Restated: Square $ABCE$ has point $F$ on side $AE$ with $AF = 2 \cdot FE$, and point $D$ on side $CE$ with $CD = 2 \cdot DE$. Find the ratio of the area of $\triangle BFD$ to the area of square $ABCE$.

Givens: $ABCE$ is a square (vertices in order: $A$ top-left, $B$ top-right, $C$ bottom-right, $E$ bottom-left); $F$ lies on side $AE$ with $AF = 2 \cdot FE$; $D$ lies on side $CE$ with $CD = 2 \cdot DE$; Answer choices: (A) $\tfrac{1}{6}$, (B) $\tfrac{2}{9}$, (C) $\tfrac{5}{18}$, (D) $\tfrac{1}{3}$, (E) $\tfrac{7}{20}$

Unknowns: The ratio $\dfrac{[\triangle BFD]}{[ABCE]}$

Understand

Plan

Primary tool: #1 Draw a Diagram

Secondary: #16 Change Representation, #7 Break into Subproblems

Tool #1 (Draw a Diagram) is the natural entry: placing the square on a coordinate grid pins down every point in the figure. Tool #16 (Change Representation) lets us pick the side length, and choosing $s=3$ turns the $2{:}1$ ratios into whole-number lengths so no fractions appear until the very last step. Tool #7 (Break into Subproblems) handles $\triangle BFD$ indirectly: instead of computing its area directly, we cut the square into $\triangle BFD$ plus three right triangles in the corners, find those three easy areas, and subtract.

Execute — Answer: C

#1 Draw a Diagram 6.G.A.3 Step 1

Place the square on a coordinate grid with side length $s=3$.
Put $E$ at the origin so the square sits in the first quadrant: $E(0,0)$, $C(3,0)$, $B(3,3)$, $A(0,3)$.
The area of square $ABCE$ is $s^2 = 9$.

$$E=(0,0),\; C=(3,0),\; B=(3,3),\; A=(0,3),\; [ABCE]=9$$

💡 Grade 6 "polygons in the coordinate plane": coordinates make every side length a count of unit squares.
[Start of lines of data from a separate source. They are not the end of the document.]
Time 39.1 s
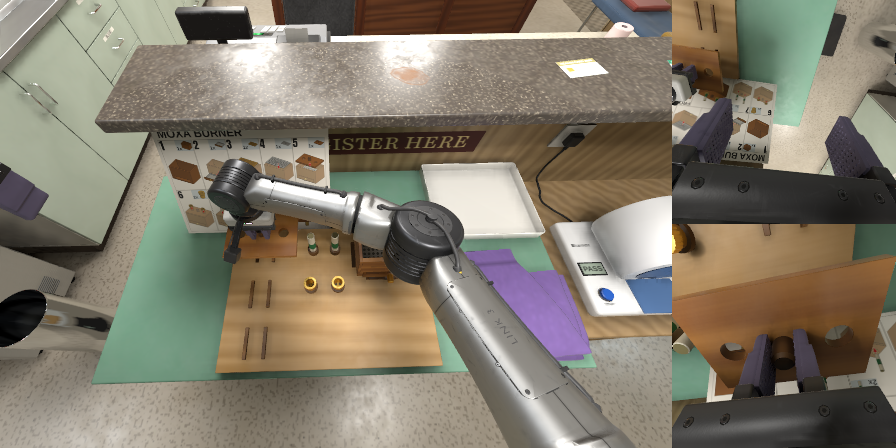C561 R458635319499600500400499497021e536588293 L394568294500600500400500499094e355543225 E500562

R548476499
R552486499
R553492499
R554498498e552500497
#16 Change Representation 6.RP.A.3 Step 2

Use the $2{:}1$ ratios to locate $F$ and $D$.
Side $AE$ has length $3$, and $AF = 2 \cdot FE$ means $AE$ is split into thirds with $FE = 1$ and $AF = 2$.
So $F$ is $1$ unit up from $E$ on the $y$-axis.
Likewise on side $CE$, $CD = 2 \cdot DE$ gives $DE = 1$ and $CD = 2$, so $D$ is $1$ unit right of $E$ on the $x$-axis.

$FE = 1,\; AF = 2 \;\Rightarrow\; F=(0,1)$; $\;\; DE = 1,\; CD = 2 \;\Rightarrow\; D=(1,0)$

💡 If a length splits in a $2{:}1$ ratio, each $1$ part is $\tfrac{1}{3}$ of the whole. Scaling the square to side $3$ makes those parts plain integers.

#7 Break into Subproblems 6.G.A.1 Step 3

Break the square into $\triangle BFD$ plus three right triangles in the corners at $A$, $C$, $E$.
The square's interior is exactly the union of these four triangles with no overlap (the segments $BF$, $BD$, $FD$ are the cut lines).
So $[\triangle BFD] = [ABCE] - [\triangle ABF] - [\triangle BCD] - [\triangle FED]$.

$$[ABCE] = [\triangle ABF] + [\triangle BCD] + [\triangle FED] + [\triangle BFD]$$

💡 Grade 6 "compose and decompose polygons": the central triangle is whatever the square has left after the three corner pieces are removed.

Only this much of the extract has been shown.